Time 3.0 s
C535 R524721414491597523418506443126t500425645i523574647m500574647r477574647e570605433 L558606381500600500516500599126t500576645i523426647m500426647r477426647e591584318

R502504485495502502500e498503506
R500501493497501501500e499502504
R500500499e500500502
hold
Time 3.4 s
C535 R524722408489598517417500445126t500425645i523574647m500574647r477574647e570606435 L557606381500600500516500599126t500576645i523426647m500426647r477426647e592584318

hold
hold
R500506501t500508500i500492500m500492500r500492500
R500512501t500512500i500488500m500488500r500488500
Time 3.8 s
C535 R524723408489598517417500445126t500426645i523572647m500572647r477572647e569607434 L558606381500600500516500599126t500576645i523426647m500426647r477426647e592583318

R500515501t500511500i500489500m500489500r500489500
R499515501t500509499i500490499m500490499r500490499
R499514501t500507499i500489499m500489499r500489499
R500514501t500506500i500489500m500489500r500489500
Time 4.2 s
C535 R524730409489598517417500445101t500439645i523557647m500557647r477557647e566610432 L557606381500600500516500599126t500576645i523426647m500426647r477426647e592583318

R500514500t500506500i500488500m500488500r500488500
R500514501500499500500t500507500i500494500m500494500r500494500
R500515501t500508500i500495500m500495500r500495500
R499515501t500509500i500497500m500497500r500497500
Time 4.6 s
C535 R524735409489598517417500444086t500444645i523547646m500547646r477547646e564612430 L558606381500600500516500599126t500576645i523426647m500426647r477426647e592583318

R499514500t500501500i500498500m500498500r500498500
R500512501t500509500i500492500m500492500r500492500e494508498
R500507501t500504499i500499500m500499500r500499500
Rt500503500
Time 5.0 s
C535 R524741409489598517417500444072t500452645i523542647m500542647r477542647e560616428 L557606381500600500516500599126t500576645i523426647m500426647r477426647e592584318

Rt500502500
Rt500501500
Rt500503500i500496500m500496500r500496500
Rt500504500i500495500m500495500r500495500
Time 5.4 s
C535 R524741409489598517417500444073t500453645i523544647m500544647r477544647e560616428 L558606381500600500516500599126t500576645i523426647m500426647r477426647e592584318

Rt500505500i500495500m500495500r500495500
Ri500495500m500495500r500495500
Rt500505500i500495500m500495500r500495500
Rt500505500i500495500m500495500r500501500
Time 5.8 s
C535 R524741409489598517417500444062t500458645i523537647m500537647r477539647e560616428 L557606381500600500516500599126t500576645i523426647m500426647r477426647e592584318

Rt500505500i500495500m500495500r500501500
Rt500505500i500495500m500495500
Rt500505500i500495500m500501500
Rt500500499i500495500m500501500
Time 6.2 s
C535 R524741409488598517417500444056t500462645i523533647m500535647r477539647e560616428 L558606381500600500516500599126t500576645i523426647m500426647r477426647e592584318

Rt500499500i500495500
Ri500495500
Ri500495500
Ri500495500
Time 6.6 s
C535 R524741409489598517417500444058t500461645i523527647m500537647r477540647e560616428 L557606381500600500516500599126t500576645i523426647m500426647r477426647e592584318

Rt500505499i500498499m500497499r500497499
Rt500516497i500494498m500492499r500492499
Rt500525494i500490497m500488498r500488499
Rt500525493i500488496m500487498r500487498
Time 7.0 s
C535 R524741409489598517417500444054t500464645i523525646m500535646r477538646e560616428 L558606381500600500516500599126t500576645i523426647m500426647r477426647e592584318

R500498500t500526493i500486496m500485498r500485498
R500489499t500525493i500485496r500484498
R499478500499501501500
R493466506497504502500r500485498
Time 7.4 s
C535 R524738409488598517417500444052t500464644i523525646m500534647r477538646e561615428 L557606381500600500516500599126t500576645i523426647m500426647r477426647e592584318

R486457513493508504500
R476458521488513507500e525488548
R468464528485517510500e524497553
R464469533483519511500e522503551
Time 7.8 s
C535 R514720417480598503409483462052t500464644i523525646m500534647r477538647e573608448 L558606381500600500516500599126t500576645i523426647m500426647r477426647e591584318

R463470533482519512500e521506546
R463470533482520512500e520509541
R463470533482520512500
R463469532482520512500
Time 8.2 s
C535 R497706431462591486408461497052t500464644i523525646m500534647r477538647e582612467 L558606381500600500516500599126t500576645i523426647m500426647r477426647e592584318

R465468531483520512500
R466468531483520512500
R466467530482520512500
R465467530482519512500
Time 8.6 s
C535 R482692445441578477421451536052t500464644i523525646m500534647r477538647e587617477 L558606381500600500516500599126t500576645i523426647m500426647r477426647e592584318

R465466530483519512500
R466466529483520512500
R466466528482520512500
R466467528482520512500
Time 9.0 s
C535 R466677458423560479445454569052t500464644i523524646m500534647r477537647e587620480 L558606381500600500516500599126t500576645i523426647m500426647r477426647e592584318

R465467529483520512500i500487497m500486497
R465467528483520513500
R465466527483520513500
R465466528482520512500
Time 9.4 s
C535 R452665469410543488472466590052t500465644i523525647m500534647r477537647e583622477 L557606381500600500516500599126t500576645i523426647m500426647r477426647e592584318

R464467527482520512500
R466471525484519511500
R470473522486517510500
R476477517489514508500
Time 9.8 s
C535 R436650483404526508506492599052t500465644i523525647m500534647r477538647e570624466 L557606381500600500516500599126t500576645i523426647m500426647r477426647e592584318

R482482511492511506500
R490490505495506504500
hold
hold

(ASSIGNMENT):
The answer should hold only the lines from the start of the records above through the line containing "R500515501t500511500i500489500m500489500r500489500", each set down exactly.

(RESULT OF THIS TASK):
Time 3.0 s
C535 R524721414491597523418506443126t500425645i523574647m500574647r477574647e570605433 L558606381500600500516500599126t500576645i523426647m500426647r477426647e591584318

R502504485495502502500e498503506
R500501493497501501500e499502504
R500500499e500500502
hold
Time 3.4 s
C535 R524722408489598517417500445126t500425645i523574647m500574647r477574647e570606435 L557606381500600500516500599126t500576645i523426647m500426647r477426647e592584318

hold
hold
R500506501t500508500i500492500m500492500r500492500
R500512501t500512500i500488500m500488500r500488500
Time 3.8 s
C535 R524723408489598517417500445126t500426645i523572647m500572647r477572647e569607434 L558606381500600500516500599126t500576645i523426647m500426647r477426647e592583318

R500515501t500511500i500489500m500489500r500489500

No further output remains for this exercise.